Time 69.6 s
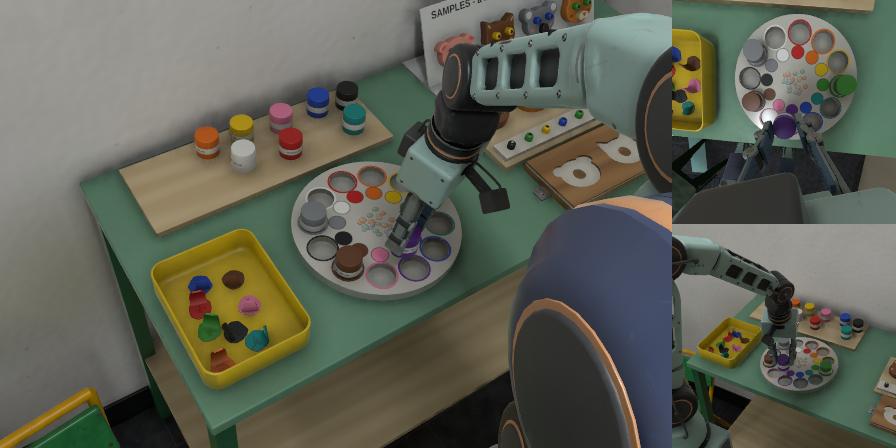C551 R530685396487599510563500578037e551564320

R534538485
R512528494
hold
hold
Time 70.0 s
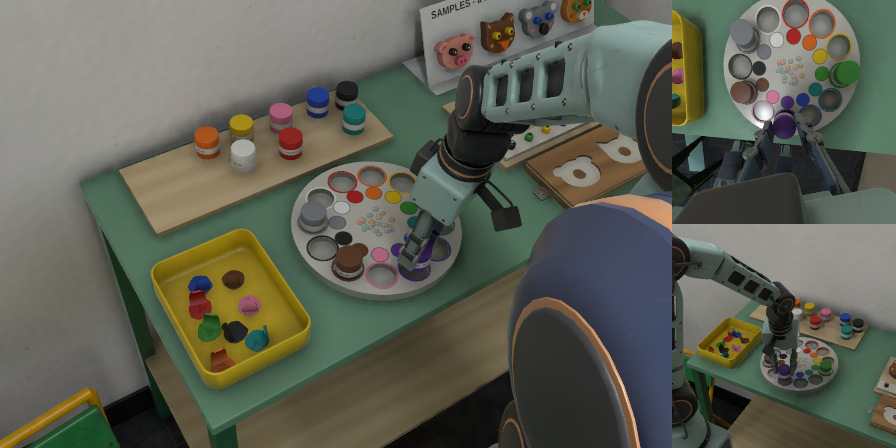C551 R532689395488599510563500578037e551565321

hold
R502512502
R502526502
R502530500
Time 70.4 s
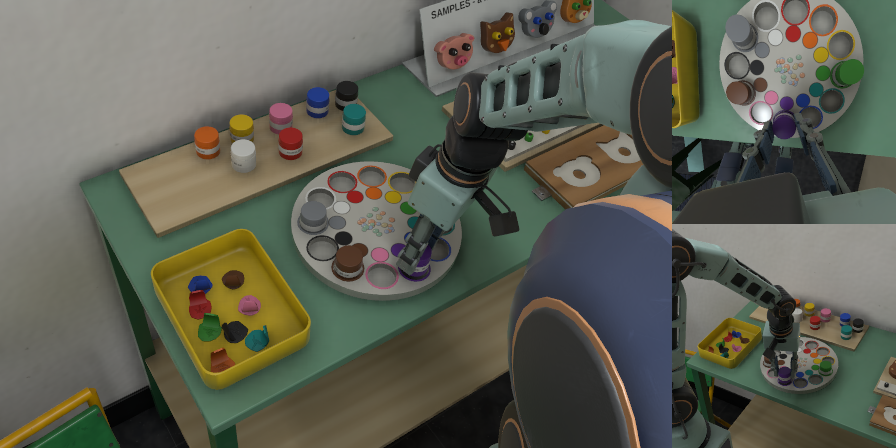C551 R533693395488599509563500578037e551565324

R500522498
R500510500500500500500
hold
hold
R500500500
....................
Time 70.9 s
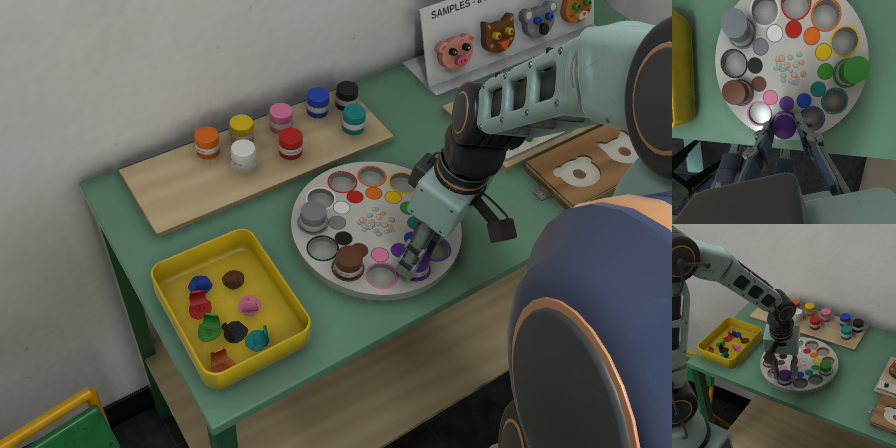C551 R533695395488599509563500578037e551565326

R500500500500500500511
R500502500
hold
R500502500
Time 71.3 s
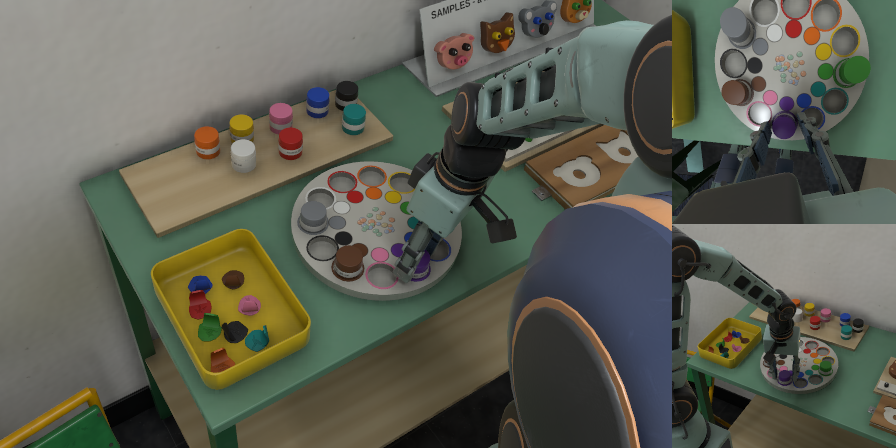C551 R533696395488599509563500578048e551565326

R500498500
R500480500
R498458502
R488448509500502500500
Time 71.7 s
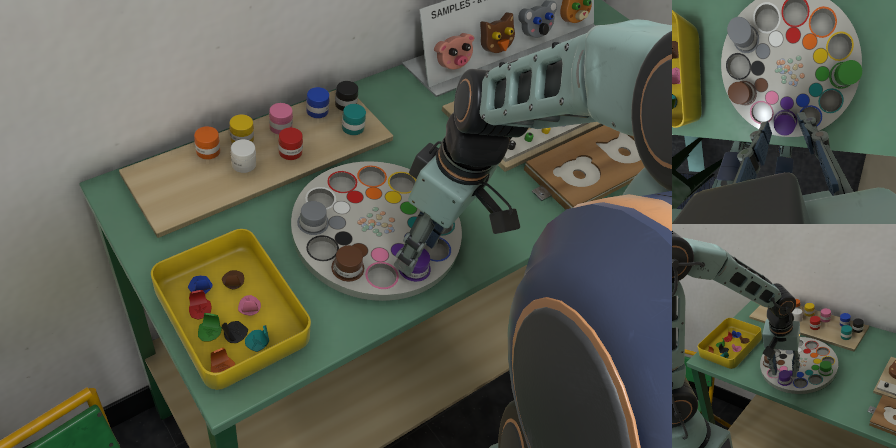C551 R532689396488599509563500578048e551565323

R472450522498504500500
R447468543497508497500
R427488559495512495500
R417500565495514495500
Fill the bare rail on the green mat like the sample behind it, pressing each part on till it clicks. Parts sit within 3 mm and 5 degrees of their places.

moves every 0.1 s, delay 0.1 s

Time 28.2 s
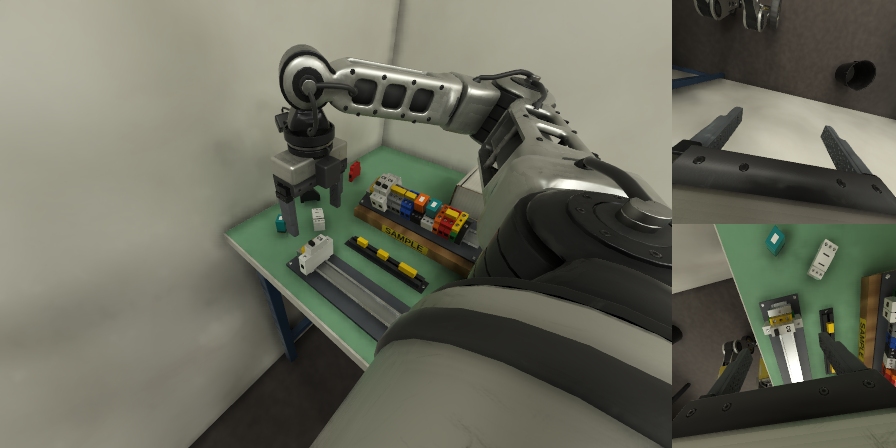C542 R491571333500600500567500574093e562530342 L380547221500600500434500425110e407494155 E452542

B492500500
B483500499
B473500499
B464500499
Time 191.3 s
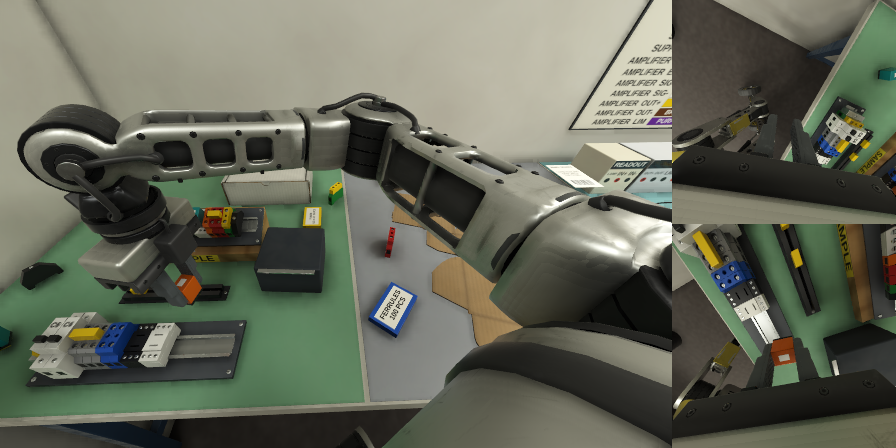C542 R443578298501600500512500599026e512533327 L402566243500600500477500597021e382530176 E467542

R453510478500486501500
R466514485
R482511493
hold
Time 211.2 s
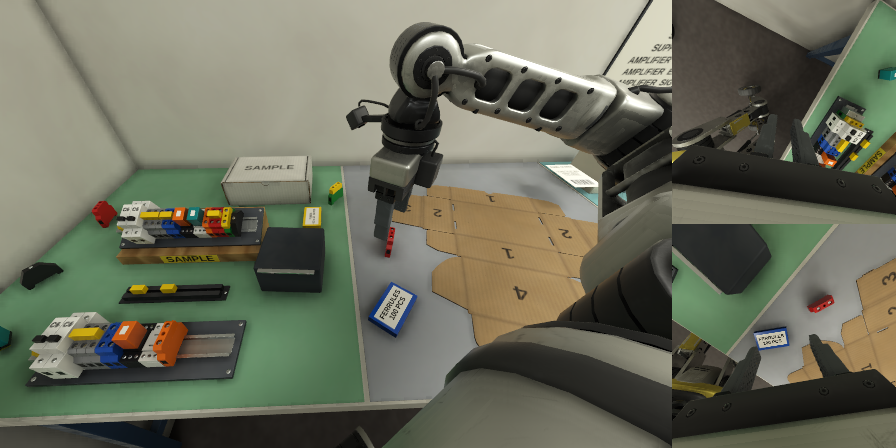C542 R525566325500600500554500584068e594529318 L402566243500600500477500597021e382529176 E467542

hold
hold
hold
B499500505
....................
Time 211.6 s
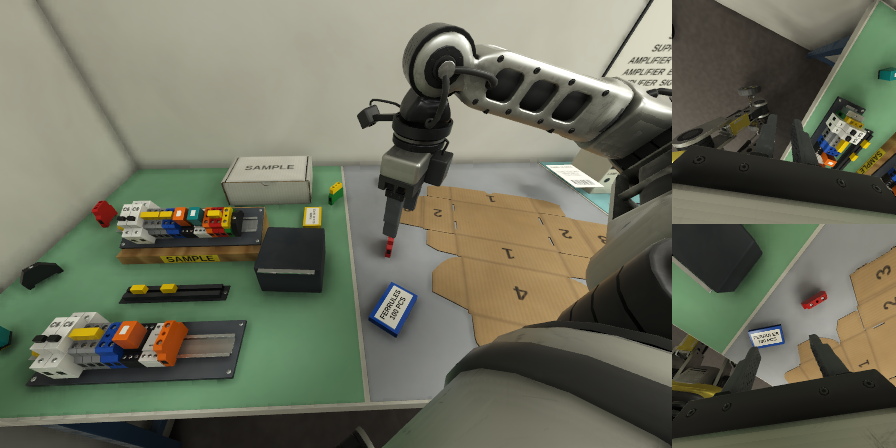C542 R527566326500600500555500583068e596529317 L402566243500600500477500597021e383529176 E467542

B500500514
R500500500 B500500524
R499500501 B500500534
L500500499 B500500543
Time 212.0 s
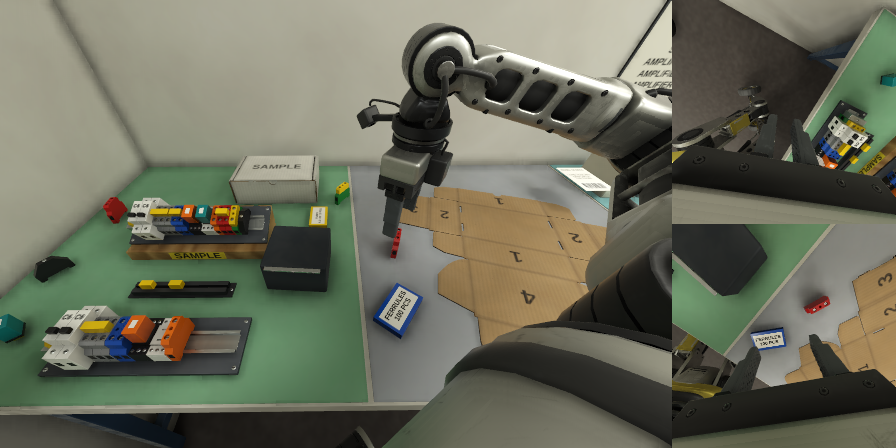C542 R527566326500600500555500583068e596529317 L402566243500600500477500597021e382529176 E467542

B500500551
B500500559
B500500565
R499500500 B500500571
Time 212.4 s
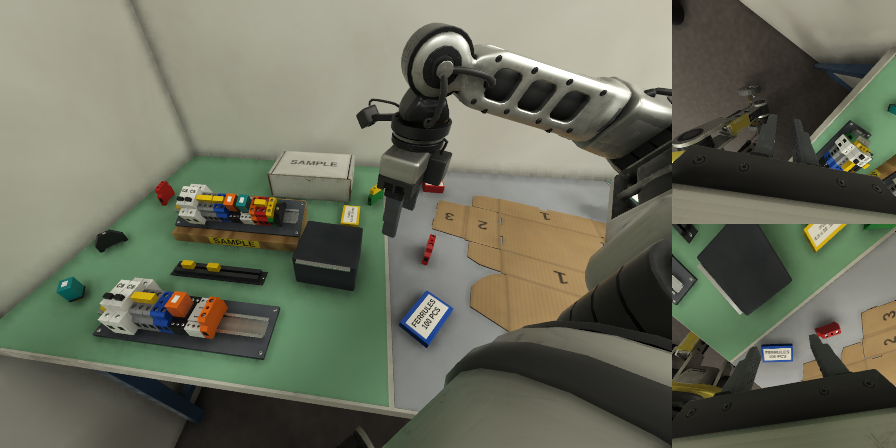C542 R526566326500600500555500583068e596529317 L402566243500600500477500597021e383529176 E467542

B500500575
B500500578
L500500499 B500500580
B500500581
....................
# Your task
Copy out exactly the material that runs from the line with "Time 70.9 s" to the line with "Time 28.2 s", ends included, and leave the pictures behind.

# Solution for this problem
Time 70.9 s
C551 R533695395488599509563500578037e551565326

R500500500500500500511
R500502500
hold
R500502500
Time 71.3 s
C551 R533696395488599509563500578048e551565326

R500498500
R500480500
R498458502
R488448509500502500500
Time 71.7 s
C551 R532689396488599509563500578048e551565323

R472450522498504500500
R447468543497508497500
R427488559495512495500
R417500565495514495500
Fill the bare rail on the green mat like the sample behind it, pressing each part on till it clicks. Parts sit within 3 mm and 5 degrees of their places.

moves every 0.1 s, delay 0.1 s

Time 28.2 s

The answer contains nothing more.